How Pixels are represented ?
How to Convert Color to Black and White ?
根据自己的配置修改makefile
CUDA_INCLUDEPATH=/usr/local/cuda-10.1/include
NVCC_OPTS=-O3 -arch=sm_52 -Xcompiler -Wall -Xcompiler -Wextra -m64
补充缺少的代码,参考提供的cpu版本代码
int offset = threadIdx.x + blockIdx.x * blockDim.x;
uchar4 rgbaPixel = rgbaImage[offset];
float channelSum = .299f * rgbaPixel.x + .587f * rgbaPixel.y + .114f * rgbaPixel.z;
greyImage[offset] = channelSum;
const dim3 blockSize(128, 1, 1); //TODO
const dim3 gridSize( 512, 1, 1); //TODO
日常报错
wlsh@wlsh-ThinkStation:~/Desktop/cs344-master/Problem Sets/Problem Set 1$ make
nvcc -c student_func.cu -O3 -arch=sm_52 -Xcompiler -Wall -Xcompiler -Wextra -m64
student_func.cu:59:49: warning: unused parameter ‘h_rgbaImage’ [-Wunused-parameter]

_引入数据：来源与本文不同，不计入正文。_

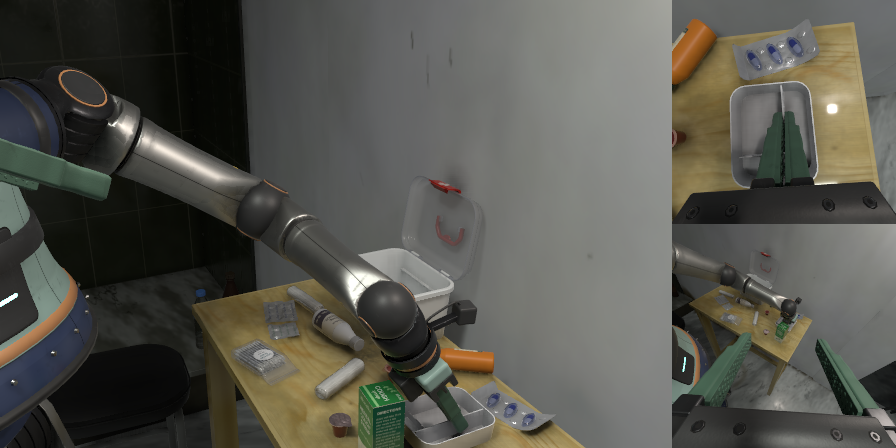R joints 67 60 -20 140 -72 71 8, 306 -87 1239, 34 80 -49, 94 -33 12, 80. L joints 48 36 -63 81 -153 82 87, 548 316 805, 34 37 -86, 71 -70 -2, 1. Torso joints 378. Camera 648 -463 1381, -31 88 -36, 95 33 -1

void your_rgba_to_greyscale(const uchar4 * const h_rgbaImage, uchar4 * const d_
^
nvcc -o HW1 main.o student_func.o compare.o reference_calc.o -L /usr/lib -lopencv_core -lopencv_imgproc -lopencv_highgui -O3 -arch=sm_52 -Xcompiler -Wall -Xcompiler -Wextra -m64
然后把这个函数的h_rgbaImage全部去掉,共修改三处 main.cpp等
void your_rgba_to_greyscale(uchar4 * const d_rgbaImage,
unsigned char* const d_greyImage, size_t numRows, size_t numCols)
make
lsh@wlsh-ThinkStation:~/Desktop/cs344-master/Problem Sets/Problem Set 1$ make
g++ -c main.cpp -O3 -Wall -Wextra -m64 -I /usr/local/cuda-10.1/include -I /usr/include
nvcc -c student_func.cu -O3 -arch=sm_52 -Xcompiler -Wall -Xcompiler -Wextra -m64
g++ -c compare.cpp -I /usr/include -O3 -Wall -Wextra -m64 -I /usr/local/cuda-10.1/include
g++ -c reference_calc.cpp -I /usr/include -O3 -Wall -Wextra -m64 -I /usr/local/cuda-10.1/include
nvcc -o HW1 main.o student_func.o compare.o reference_calc.o -L /usr/lib -lopencv_core -lopencv_imgproc -lopencv_highgui -O3 -arch=sm_52 -Xcompiler -Wall -Xcompiler -Wextra -m64
Success, 吃饭!!
wlsh@wlsh-ThinkStation:~/Desktop/cs344-master/Problem Sets/Problem Set 1$ ./HW1 cinque_terre_small.jpg
Your code ran in: 0.024704 msecs.
Difference at pos 905
Reference: 252
GPU : 253